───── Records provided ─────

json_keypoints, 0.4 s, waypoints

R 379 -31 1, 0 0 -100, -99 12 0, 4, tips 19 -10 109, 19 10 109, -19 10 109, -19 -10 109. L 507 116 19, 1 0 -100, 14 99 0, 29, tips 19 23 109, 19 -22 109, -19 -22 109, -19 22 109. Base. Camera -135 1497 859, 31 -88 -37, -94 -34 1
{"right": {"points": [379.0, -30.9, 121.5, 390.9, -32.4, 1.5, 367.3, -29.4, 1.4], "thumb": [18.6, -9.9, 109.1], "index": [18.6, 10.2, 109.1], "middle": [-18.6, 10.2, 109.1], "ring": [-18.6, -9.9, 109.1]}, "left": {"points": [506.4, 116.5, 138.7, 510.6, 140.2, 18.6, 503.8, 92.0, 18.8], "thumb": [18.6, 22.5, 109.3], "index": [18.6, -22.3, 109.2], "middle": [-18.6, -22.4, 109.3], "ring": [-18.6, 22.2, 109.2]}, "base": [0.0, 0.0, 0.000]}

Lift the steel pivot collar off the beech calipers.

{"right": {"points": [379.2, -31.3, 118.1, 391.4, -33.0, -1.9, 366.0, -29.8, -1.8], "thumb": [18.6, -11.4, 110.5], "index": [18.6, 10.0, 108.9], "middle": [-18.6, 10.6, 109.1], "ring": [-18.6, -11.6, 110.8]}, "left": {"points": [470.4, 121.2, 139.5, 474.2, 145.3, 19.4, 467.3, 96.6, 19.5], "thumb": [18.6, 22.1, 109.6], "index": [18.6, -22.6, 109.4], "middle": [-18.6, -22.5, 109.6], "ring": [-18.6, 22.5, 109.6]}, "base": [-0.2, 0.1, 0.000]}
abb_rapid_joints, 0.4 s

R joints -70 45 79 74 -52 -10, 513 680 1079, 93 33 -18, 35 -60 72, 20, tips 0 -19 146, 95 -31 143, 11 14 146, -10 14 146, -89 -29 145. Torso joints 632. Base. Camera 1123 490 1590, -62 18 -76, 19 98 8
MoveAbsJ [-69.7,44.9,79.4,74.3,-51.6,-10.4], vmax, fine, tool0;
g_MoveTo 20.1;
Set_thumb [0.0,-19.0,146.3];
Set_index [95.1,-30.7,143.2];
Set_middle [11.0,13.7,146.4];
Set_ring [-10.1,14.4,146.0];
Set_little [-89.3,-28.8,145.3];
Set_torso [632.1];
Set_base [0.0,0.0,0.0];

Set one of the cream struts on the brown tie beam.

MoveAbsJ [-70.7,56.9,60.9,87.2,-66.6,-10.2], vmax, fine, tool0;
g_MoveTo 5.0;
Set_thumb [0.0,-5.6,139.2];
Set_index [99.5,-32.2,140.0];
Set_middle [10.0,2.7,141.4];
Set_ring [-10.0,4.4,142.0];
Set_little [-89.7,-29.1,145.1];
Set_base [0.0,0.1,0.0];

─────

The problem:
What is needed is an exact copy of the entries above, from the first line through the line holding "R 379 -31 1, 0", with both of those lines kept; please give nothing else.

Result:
json_keypoints, 0.4 s, waypoints

R 379 -31 1, 0 0 -100, -99 12 0, 4, tips 19 -10 109, 19 10 109, -19 10 109, -19 -10 109. L 507 116 19, 1 0 -100, 14 99 0, 29, tips 19 23 109, 19 -22 109, -19 -22 109, -19 22 109. Base. Camera -135 1497 859, 31 -88 -37, -94 -34 1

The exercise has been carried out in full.